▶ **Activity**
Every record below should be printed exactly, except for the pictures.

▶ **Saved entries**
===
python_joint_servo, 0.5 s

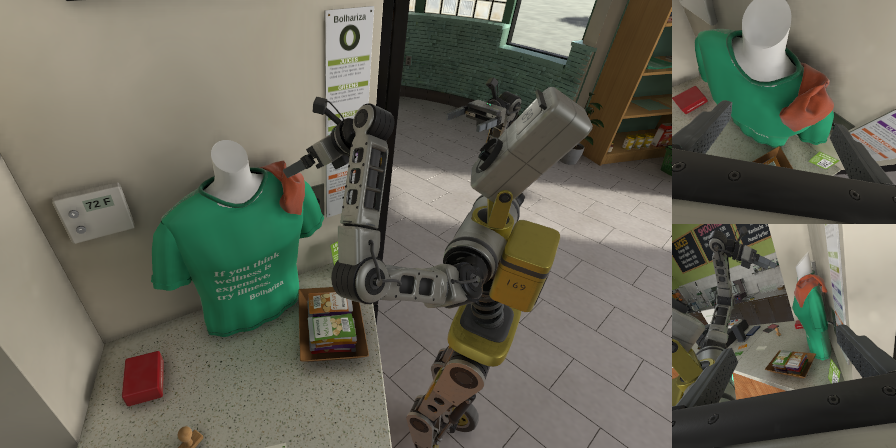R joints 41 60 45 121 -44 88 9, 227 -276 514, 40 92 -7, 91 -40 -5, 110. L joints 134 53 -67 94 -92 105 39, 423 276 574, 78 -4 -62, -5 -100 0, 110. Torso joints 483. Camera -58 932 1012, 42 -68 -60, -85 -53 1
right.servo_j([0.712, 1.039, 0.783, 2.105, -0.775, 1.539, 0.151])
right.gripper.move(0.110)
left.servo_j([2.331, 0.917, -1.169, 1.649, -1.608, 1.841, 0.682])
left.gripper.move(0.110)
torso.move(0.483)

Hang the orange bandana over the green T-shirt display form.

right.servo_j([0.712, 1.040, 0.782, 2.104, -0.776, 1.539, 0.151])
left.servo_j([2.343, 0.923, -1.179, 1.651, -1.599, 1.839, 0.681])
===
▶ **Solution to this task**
python_joint_servo, 0.5 s

R joints 41 60 45 121 -44 88 9, 227 -276 514, 40 92 -7, 91 -40 -5, 110. L joints 134 53 -67 94 -92 105 39, 423 276 574, 78 -4 -62, -5 -100 0, 110. Torso joints 483. Camera -58 932 1012, 42 -68 -60, -85 -53 1
right.servo_j([0.712, 1.039, 0.783, 2.105, -0.775, 1.539, 0.151])
right.gripper.move(0.110)
left.servo_j([2.331, 0.917, -1.169, 1.649, -1.608, 1.841, 0.682])
left.gripper.move(0.110)
torso.move(0.483)

Hang the orange bandana over the green T-shirt display form.

right.servo_j([0.712, 1.040, 0.782, 2.104, -0.776, 1.539, 0.151])
left.servo_j([2.343, 0.923, -1.179, 1.651, -1.599, 1.839, 0.681])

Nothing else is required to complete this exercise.